Au Japon ou sa diffusion est restreinte (500 t. en 2015, la production est en chute régulière depuis 1965), sanbokan est d'abord un fruit à jus ou à sorbet, la pulpe s'utilise dans les salades, le fruit entier dans les marmelades[22],[23],[24],[25],[26]. Misuzu Ame, célèbre confiseur de Nagano, en fait une gelée lumineuse présentée dans le fruit évidé[27].

À Taïwan le fruit entier, débité en petits morceaux est confit dans le sucre puis utilisé pour faire des tisanes[21].

La plante sert de porte-greffe, il donne un bon rendement avec des greffes de Citrus paradisi[28],[29].

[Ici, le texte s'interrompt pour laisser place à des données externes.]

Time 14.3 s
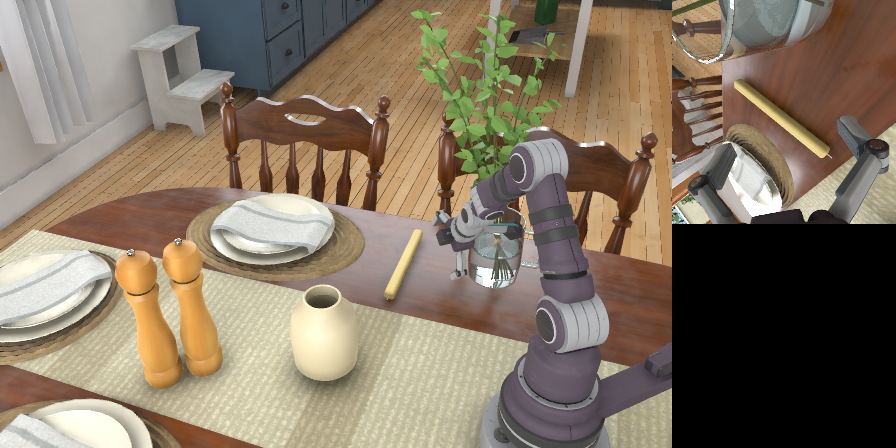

Comme les autres agrumes à maturité moyenne ou tardive (natsudaidai, hassaku, harumi, orange de Fukuhara), sanbokan est sensible au desséchement des vésicules à jus, à l'épaississement et à un blanchiment de leur paroi qui engendrent un jus amère (ces désordres sont attribués au froid et aux conditions d'entreposage)[30].

Huile essentielle

L'huile essentielle de sanbokan contient - d'après Masayoshi Sawamura (2010) - principalement du limonène (89%), γ-terpinène (5.15%), myrcène (1.7%), α-pinène (1.12%) et linalol (089%)[31]. Le même auteur signale la présence à 0.03% de nootkatone (composé naturel : 1 sesquiterpénoïde et 1 cétone typique du pamplemousse C. maxima) singularité qu'il présente avec natsudaïdaï et hassaku alors que les satsuma, iyokan, hyuganatsu n'en présentent pas de trace notable[32]. La peau et le jus sont également riches en ériocitrine, comme le citron[33].

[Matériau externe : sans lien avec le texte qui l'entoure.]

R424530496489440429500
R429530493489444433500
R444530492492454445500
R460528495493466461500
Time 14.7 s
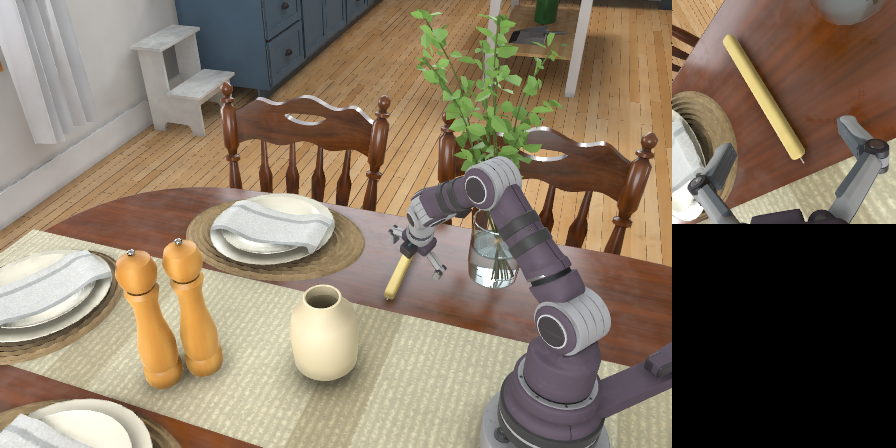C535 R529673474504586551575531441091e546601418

Yoshiaki Miyaké (2022) écrit que Sanbokan contient une quantité abondante de narirutine (voir son ascendance mandarine), d'hespéridine et de 6,8-C-diglucosylapigénine. L'ériocitrine et la 6,8-C-diglucosylapigénine lui sont spécifiques[34].

Des propriétés antioxydantes et anti-inflammatoires sont supposées sur la base de l'analyse des composés phénoliques et des flavonoïdes de l'écorce[35].